London: The men from National Security Bureau were careful to blindfold Hisham Al Omeisy before they beat him with metal chains in the dungeon basement.

Every few days they would drag him from his prison cell to hang by his handcuffed wrists from the ceiling.

“I didn’t see the faces of the men who were torturing me, but I recognised their voices. I will never forget their voices,” the Yemeni political activist told The Sunday Telegraph.

Al Omeisy spent months in the captivity of Iranian-backed Al Houthis.

Political activists like Al Omeisy have been targeted for detention and torture along with the small Baha’i religious minority, who are loathed by Al Houthis’ Iranian allies.

According to human rights groups, Al Houthi agents run extortion rackets where they arrest people and demand money from their families for their release. Amid widespread famine in Yemen, many of the families cannot afford to buy food, let alone pay large ransoms.

When Al Omeisy, 39, stepped up his focus on Al Houthis’ corruption and brutality, they turned on him. On August 14 last year, he received a call saying his brother had been in a car accident. When Al Omeisy arrived on the scene in Sana’a, a convoy of armed Al Houthis were waiting to arrest him.
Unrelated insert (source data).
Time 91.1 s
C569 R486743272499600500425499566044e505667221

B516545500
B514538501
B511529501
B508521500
His captors held him for five months in an underground cell and accused him of being a spy for the US and a secret supporter of the Saudi-led coalition. He was brought out from the tiny cell only for beatings and interrogations. “It felt like they were burying us alive,” he said. “You would scream and scream and no one would hear. You start talking to yourself and going crazy.”

Al Omeisy was released in January amid widespread international pressure. Al Houthis tried to place him under house arrest but he escaped the capital by car, hiding under a rug at the feet of his wife and two young sons.
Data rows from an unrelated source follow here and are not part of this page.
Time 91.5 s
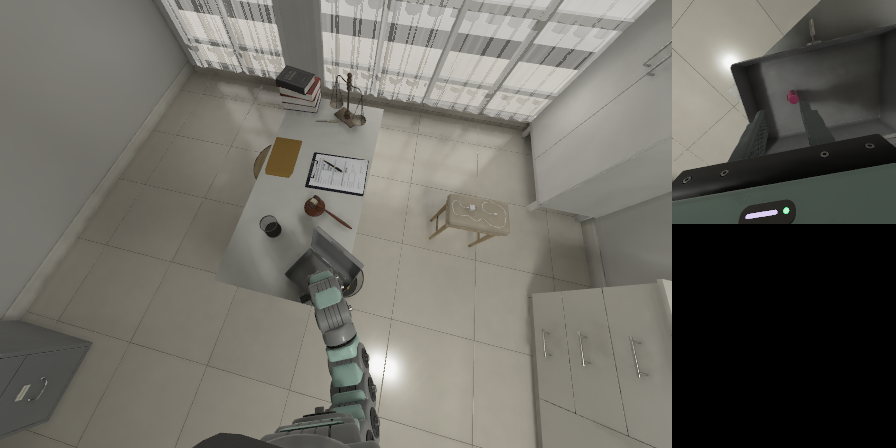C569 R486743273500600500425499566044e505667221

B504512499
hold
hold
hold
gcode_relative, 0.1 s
The family spent a harrowing day passing through Al Houthi checkpoints to get from Sana’a to Aden, Yemen’s second city, and then fleeing to Cairo. Many others have not been as lucky. Akram Ayyash, a Baha’i community leader, was in the cell next to Al Omeisy and is believed to still be in Al Houthi captivity. Al Houthis have arrested dozens of Baha’i since 2016 and this month brought espionage charges against 24 Baha’i, including eight women and a teenage girl. The group could face execution if convicted.

The Baha’i faith is a small monotheistic religion which began in Iran in the 1800s. Iran’s theocratic government has persecuted the Baha’i intensely and advocates believe that Al Houthis’ own crackdown is being carried out at the urging of Iran.

“We know for sure that the Iranian government is instigating the persecution in Al Houthi-controlled areas,” said Padideh Sabeti, a spokesman for the UK Baha’i Community.

Human Rights Watch this week released a report detailing a widespread pattern of Al Houthi forces taking hostages and using their prisoners to “extort money from relatives or to exchange them for people held by opposing forces”.

Al Omeisy is from a well-connected family and Al Houthis tried to get $1 million (Dh3.67 million) for his release. But the militia have been prepared to squeeze more modest sums out of poorer families. One doctor was held and tortured for 15 months before his family was able to pay around Dh43,000.

Sana’a’s economy has collapsed after more than three years of fighting and few families have any savings to pay ransoms.

“The people being extorted are often on the brink of starvation if not starving already,” said Kristine Beckerle, Yemen researcher for Human Rights Watch.